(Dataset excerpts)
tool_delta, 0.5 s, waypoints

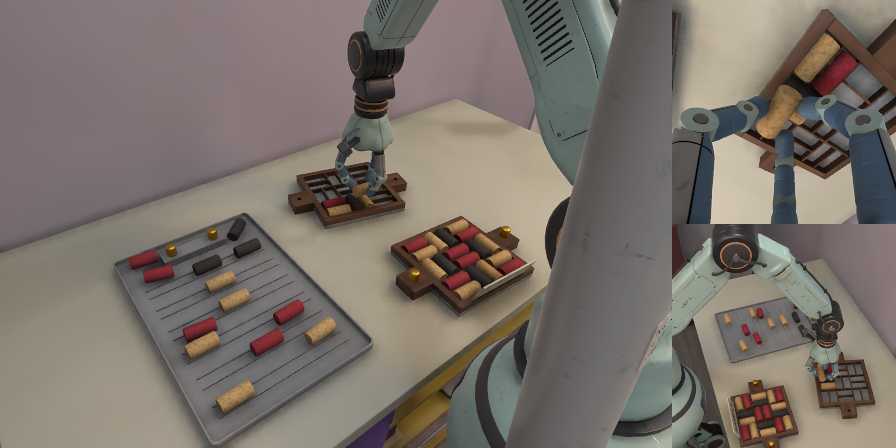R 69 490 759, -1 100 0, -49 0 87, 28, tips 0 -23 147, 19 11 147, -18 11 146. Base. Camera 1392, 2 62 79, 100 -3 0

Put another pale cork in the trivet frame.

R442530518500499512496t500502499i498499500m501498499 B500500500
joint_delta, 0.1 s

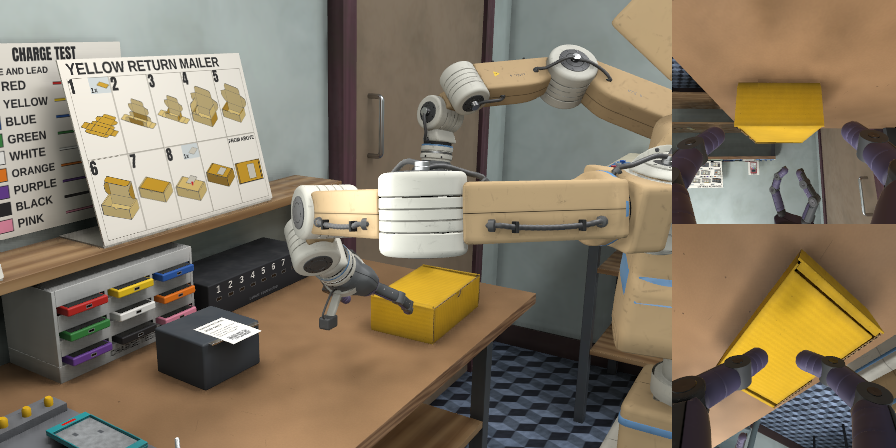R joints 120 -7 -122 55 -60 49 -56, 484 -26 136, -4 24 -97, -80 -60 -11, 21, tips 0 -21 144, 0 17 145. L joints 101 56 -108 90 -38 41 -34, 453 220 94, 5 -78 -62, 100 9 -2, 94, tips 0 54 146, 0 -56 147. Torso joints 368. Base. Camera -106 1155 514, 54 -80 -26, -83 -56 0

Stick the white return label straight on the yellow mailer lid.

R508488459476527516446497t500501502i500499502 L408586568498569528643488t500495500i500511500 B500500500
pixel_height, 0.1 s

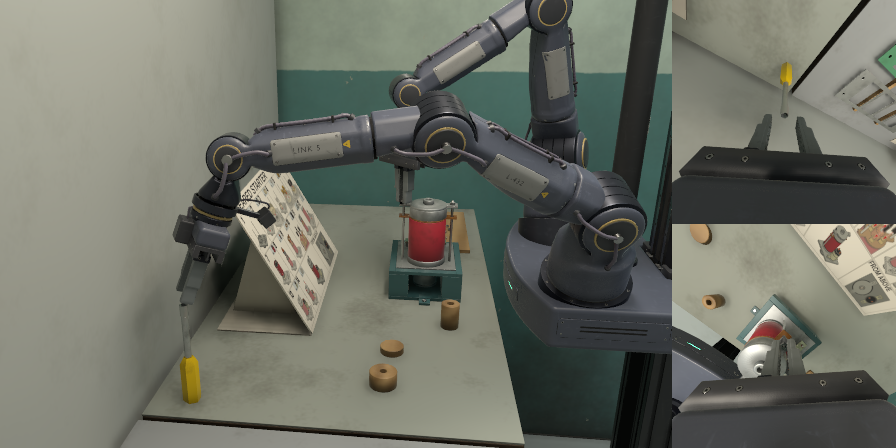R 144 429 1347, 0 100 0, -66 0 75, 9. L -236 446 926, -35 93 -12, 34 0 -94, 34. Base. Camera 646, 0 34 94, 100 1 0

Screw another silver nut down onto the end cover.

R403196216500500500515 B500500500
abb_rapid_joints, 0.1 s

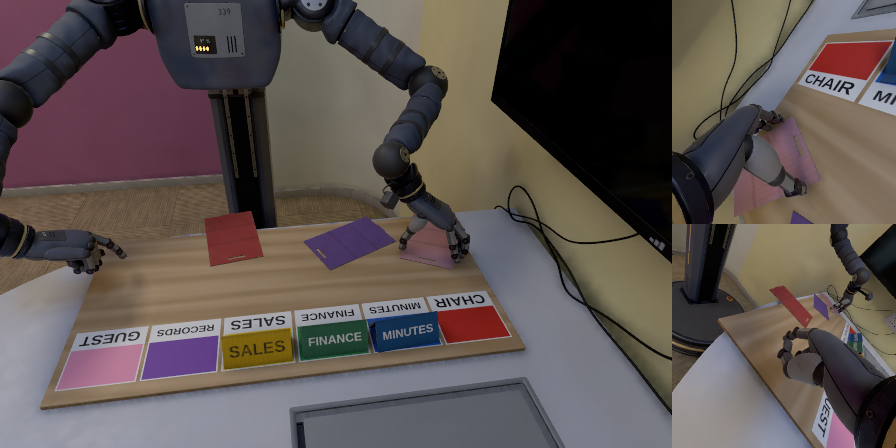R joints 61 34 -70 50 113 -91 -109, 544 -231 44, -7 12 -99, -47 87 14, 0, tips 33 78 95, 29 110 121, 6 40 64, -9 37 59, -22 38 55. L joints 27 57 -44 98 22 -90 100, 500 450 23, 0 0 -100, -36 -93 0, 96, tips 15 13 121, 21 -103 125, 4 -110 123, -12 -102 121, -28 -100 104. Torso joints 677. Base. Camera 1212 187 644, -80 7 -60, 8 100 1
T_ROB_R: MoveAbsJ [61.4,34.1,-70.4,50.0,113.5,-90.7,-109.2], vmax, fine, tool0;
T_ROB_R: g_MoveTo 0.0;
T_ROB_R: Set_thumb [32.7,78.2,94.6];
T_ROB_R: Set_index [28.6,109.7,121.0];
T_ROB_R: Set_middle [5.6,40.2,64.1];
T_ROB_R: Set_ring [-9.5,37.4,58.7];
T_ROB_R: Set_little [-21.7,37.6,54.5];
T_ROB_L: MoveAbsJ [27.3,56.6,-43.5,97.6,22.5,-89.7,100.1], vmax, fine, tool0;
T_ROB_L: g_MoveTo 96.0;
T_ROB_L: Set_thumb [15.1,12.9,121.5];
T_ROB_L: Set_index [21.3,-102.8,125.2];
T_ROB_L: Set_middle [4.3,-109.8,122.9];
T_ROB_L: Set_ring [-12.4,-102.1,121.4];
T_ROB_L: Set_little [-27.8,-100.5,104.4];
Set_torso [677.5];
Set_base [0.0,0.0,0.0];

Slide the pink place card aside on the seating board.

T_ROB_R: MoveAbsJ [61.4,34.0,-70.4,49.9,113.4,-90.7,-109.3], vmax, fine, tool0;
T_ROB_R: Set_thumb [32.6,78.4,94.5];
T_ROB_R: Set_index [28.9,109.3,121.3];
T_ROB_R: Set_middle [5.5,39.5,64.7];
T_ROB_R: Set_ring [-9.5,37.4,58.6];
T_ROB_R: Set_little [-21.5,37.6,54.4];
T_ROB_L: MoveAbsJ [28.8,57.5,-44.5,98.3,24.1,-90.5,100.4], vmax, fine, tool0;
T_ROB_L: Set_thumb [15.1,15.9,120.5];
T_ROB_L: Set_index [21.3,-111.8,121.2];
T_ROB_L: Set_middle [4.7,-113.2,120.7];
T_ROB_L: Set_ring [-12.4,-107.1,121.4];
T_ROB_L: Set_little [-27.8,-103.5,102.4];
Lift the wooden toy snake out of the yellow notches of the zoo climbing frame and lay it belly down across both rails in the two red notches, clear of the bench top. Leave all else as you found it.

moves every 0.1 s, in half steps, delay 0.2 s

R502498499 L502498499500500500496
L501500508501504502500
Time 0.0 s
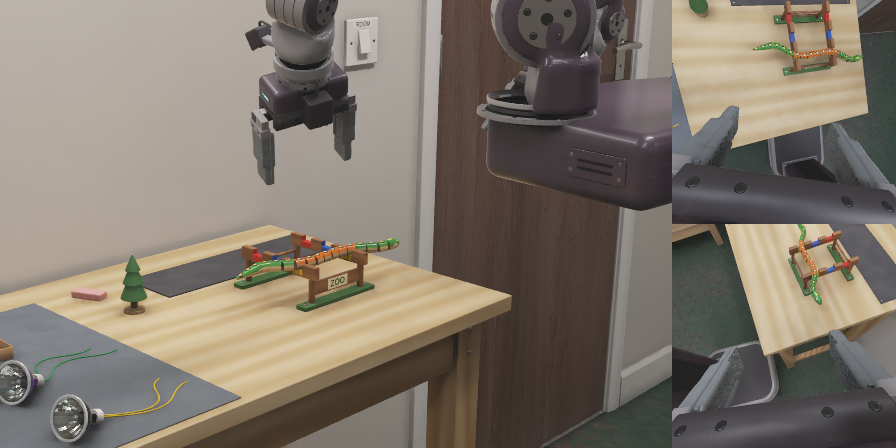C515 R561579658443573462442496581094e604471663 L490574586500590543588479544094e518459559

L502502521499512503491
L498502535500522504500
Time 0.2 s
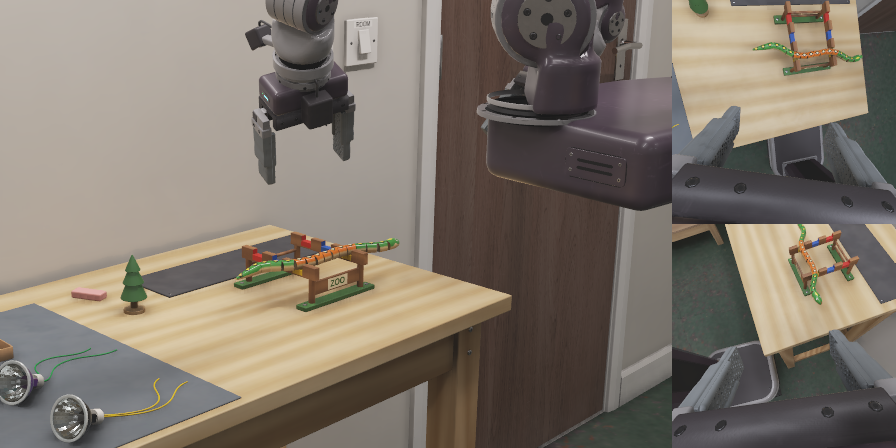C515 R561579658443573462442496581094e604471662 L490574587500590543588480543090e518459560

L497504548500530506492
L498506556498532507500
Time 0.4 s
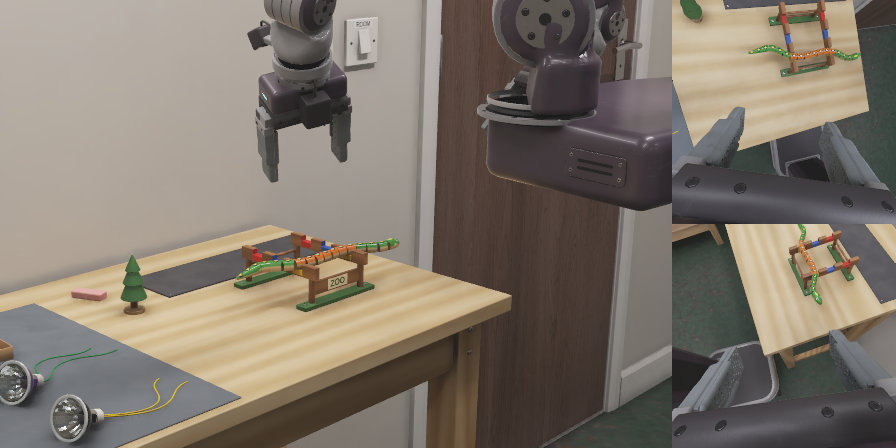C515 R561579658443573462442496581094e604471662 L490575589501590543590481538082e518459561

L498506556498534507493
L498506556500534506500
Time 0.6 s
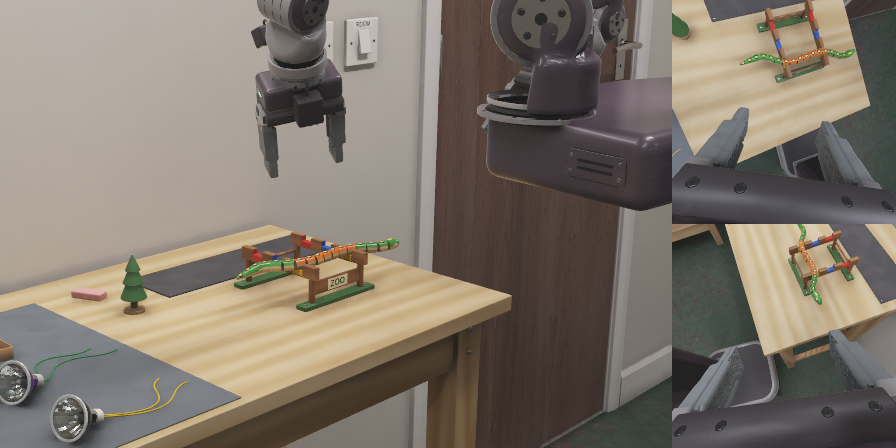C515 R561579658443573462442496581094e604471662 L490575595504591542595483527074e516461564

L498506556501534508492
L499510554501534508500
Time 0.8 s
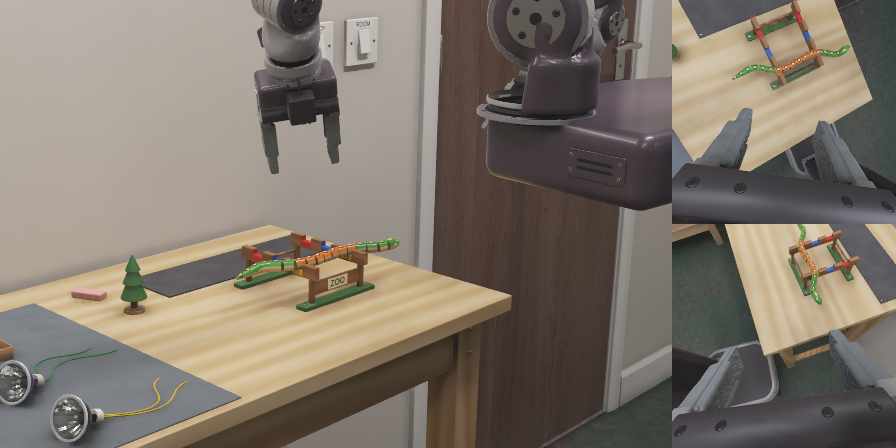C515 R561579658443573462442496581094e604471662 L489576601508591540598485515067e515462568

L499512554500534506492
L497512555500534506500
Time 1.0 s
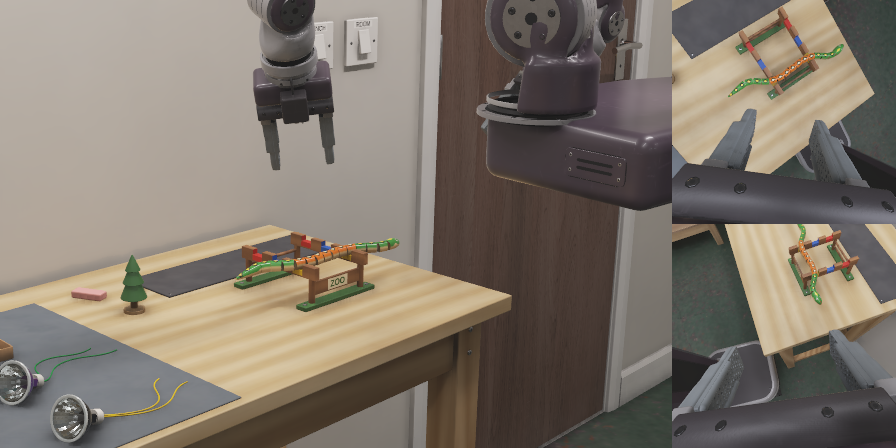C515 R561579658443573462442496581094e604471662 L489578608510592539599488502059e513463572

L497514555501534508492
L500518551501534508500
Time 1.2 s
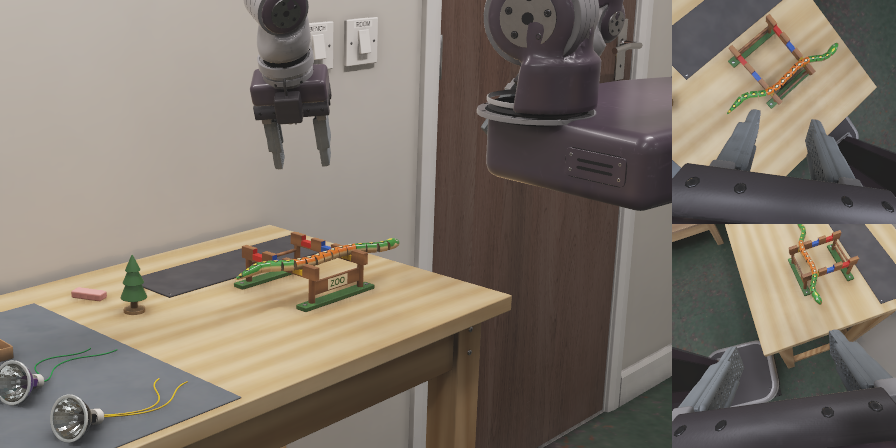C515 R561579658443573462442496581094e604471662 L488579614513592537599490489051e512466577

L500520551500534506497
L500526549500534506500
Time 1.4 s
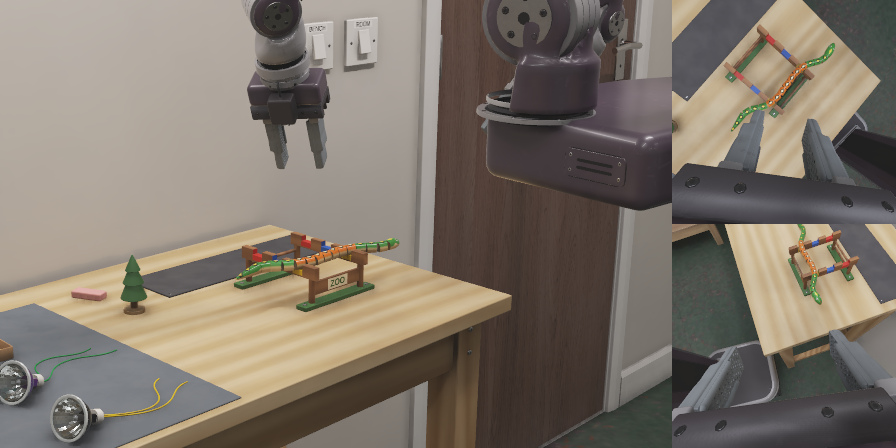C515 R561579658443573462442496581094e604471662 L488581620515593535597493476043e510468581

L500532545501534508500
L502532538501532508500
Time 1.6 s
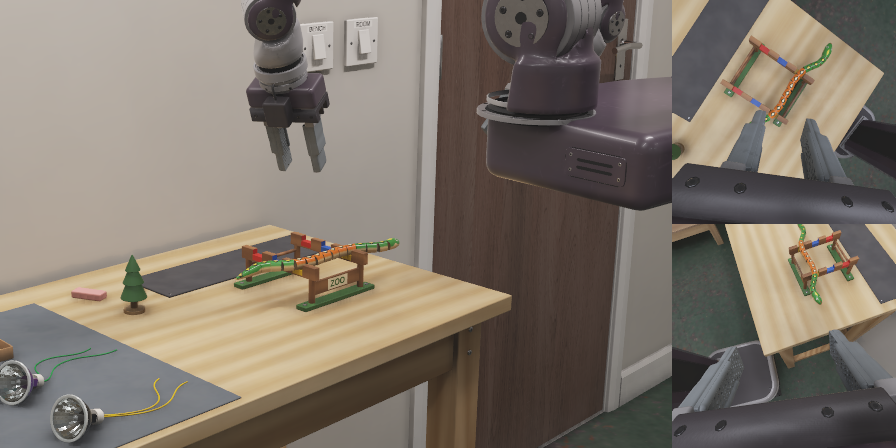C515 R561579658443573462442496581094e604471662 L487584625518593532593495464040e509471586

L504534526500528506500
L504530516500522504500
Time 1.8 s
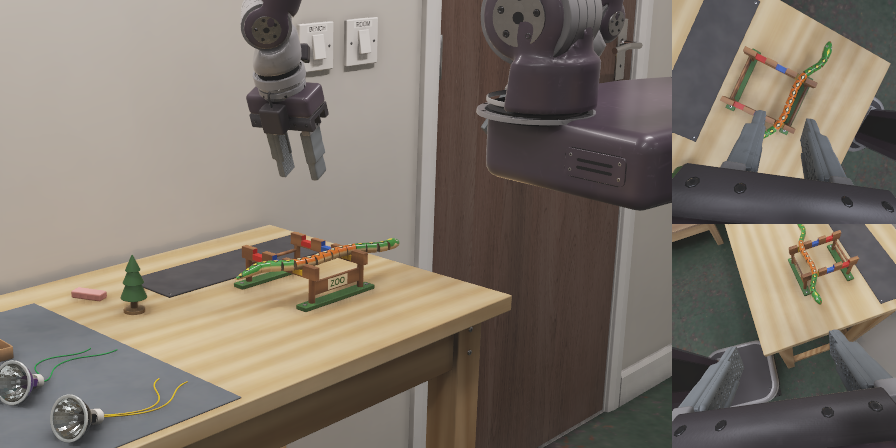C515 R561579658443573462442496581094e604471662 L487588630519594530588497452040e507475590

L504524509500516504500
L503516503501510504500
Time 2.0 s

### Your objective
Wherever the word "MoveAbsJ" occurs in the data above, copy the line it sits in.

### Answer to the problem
T_ROB_R: MoveAbsJ [61.4,34.1,-70.4,50.0,113.5,-90.7,-109.2], vmax, fine, tool0;
T_ROB_L: MoveAbsJ [27.3,56.6,-43.5,97.6,22.5,-89.7,100.1], vmax, fine, tool0;
T_ROB_R: MoveAbsJ [61.4,34.0,-70.4,49.9,113.4,-90.7,-109.3], vmax, fine, tool0;
T_ROB_L: MoveAbsJ [28.8,57.5,-44.5,98.3,24.1,-90.5,100.4], vmax, fine, tool0;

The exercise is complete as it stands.